7.00pm – On the way home, I found myself thinking. What is he going to eat? Did I remember to bring out the stew from the freezer before I left? I didn’t. (In our home, we don’t use the microwave for health reasons). I got to my Sister-In-Law’s place, picked Daniel up and headed home. We had some chit chat about his day. Then I asked the question – ‘What are you going to eat?’ The young man paused for some seconds. I immediately knew it was a very bad idea. I should have just told him what I intended to cook when we got home. This “What would you like to eat?” routine is something that his mother has spoilt him with. During my young days, you never had an opinion of what you wanted to eat. You ate whatever your mum put on the table for you. Not kids of these days. Daniel answered, ‘Pancakes’, I said no, it’s too late for that. I lied and I think he knew. But there was no way on earth I was going to attempt pancakes that night. He then said ‘what about dodo and eggs”. I replied ‘only on one condition..that you fry the eggs’. He responded gleefully ‘you got yourself a deal’.
7.30pm – Got home. Made dinner. Had to check his homework. There were some corrections. The young man would not agree. Not unusual because they always think their teachers are way smarter than their parents. Google to the rescue. I put his dirty school clothes away in the laundry basket. I will wash them tomorrow. I was way too tired to wash. Besides’ he still had two clean sets to use.
8.30pm – There was a premiership match going on. I watched and bantered on Twitter. Wifey called to find out how we were doing. ‘Oh we are doing great. Not missing you a bit’. I said. Slept off on the couch. Woke up at 10.00pm. I heard a loud laugh – Daniel’s laugh when watching cartoons. He is still up. I dashed upstairs. ‘Why are you still up? Go to bed now?’ ‘But I am yet to have my bath’ he replied. I switched off the TV, matched him to his room amidst loud protest and ensured he took his bath before tucking him into bed. Time now is 10.30pm. I knew that the consequences of this late sleeping will be felt tomorrow during “Wake-Up” time. The boy has no appreciation of time. None whatsoever.

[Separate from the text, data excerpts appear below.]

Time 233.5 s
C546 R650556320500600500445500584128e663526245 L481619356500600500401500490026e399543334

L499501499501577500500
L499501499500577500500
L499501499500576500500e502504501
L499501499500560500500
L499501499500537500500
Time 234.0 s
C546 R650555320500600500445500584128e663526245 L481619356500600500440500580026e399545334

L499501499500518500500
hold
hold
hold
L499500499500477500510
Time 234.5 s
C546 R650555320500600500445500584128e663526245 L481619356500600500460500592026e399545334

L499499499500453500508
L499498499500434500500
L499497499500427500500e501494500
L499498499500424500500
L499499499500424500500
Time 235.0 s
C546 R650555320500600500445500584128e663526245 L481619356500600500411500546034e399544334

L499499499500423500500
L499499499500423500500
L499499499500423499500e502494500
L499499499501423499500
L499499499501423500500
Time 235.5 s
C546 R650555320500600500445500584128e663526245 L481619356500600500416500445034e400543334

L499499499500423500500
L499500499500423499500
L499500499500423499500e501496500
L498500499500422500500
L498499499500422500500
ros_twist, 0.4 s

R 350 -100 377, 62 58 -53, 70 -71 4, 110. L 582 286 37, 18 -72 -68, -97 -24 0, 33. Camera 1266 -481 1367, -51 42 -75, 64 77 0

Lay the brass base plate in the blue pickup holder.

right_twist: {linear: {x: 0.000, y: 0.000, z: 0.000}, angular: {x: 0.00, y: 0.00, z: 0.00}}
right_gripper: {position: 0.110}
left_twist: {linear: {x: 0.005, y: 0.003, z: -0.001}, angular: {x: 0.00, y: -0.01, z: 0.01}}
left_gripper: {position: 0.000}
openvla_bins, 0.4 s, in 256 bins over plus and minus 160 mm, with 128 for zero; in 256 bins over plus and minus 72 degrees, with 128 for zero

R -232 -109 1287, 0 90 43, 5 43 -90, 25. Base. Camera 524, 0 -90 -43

11.00pm – I crawled into bed physically, mentally and emotionally exhausted. This is just day one. I still had 9 more days to go. A thought flashed through my mind. What if I had two more Daniel’s to attend to? What if after a day like this and I finally get time to crawl into bed, some dude with over grown testosterone starts groping because he wants servicing? I finally get it. This is the reason why she always has a “headache”.
Day 2 – 10
I had perfected the wake up ritual. No I was not going to leave the room until he was into the bath. Before leaving the room, I will make sure he was well awake and watch him brush his teeth. His bags were packed the day before not in the morning. I settled into a routine of constantly thinking – What is he going to eat today? Should I stop at the market to buy plaintain on the way home? What did he eat yesterday so I don’t have to repeat it? Have I washed his uniform? Has it been ironed? Would there be light when I get home to iron his clothes. Do I have fuel in the gen? Have I signed his feedback note? What about his homework? Have I called wifey today? It was exhausting. By day 10 I was so glad wifey was back. I was so glad I had some respite. And above all, I understood. I understood why sometimes she was just cranky and irritable. I understood why sometimes she said she needed me to be more involved. I understood why she let Daniel have his way because the alternative was that something else more important will be delayed. After 15 years of marriage, it took only two weeks with Daniel to finally make me understand.